According to him, for 25 years the perpetrators capitalized on the system’s loopholes to defraud the country of billions of naira by forging documents, breaching payment procedures and looting the national treasury.

By the time incumbent President Bola Ahmed Tinubu removed the subsidy on Premium Motor Spirit (PMS), also known as petrol, on May 29, 2023, Nigeria had spent N16.5 trillion on subsidy payments, the bulk of which had been stolen. Tinubu had in his inaugural speech declared that “Fuel subsidy is gone”. Bawa said the looting spree was carried out under four administrations between 1999 and 2023.

According to Bawa, the regimes under which the national treasury was plundered were those of former President Olusegun Obasanjo (1999-2006), the late President Umaru Musa Yar’Adua (2007-2009), former President Goodluck Jonathan (2010-2014), and Muhammadu Buhari (2015-2023).

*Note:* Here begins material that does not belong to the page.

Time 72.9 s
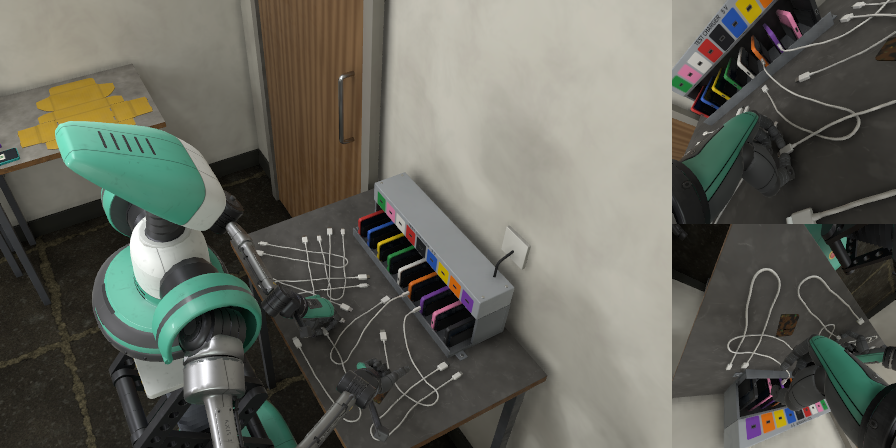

These revelations are contained in the book, The Shadow Of Loot and Losses – Uncovering Nigeria’s Petrol Subsidy Fraud, which the former anti-graft czar authored.

According to the figures disclosed by Bawa, of the four administrations, Buhari’s topped the controversial subsidy payment with N11 trillion, followed by Jonathan’s, which doled out N3.9 trillion. The Obasanjo government came third with N812 billion while Yar’Adua occupied the rear with N794 billion.

Obasanjo and Buhari spent eight years in office while Jonathan ruled for six years, having initially completed the two years left by the Yar’Adua administration, as the deceased’s deputy, winning the presidential election in 2011.

In the 317-page book, Bawa said the subsidy payments, which were usually fraudulent, were oiled by inadequate regulatory frameworks, weak law enforcement mechanisms, and a lack of transparency in the whole process.

Bawa said these lapses encouraged the spike in subsidy payments from N123 billion in 2006 to N886 billion in 2014 and the outrageous figure of N11 trillion in 2023.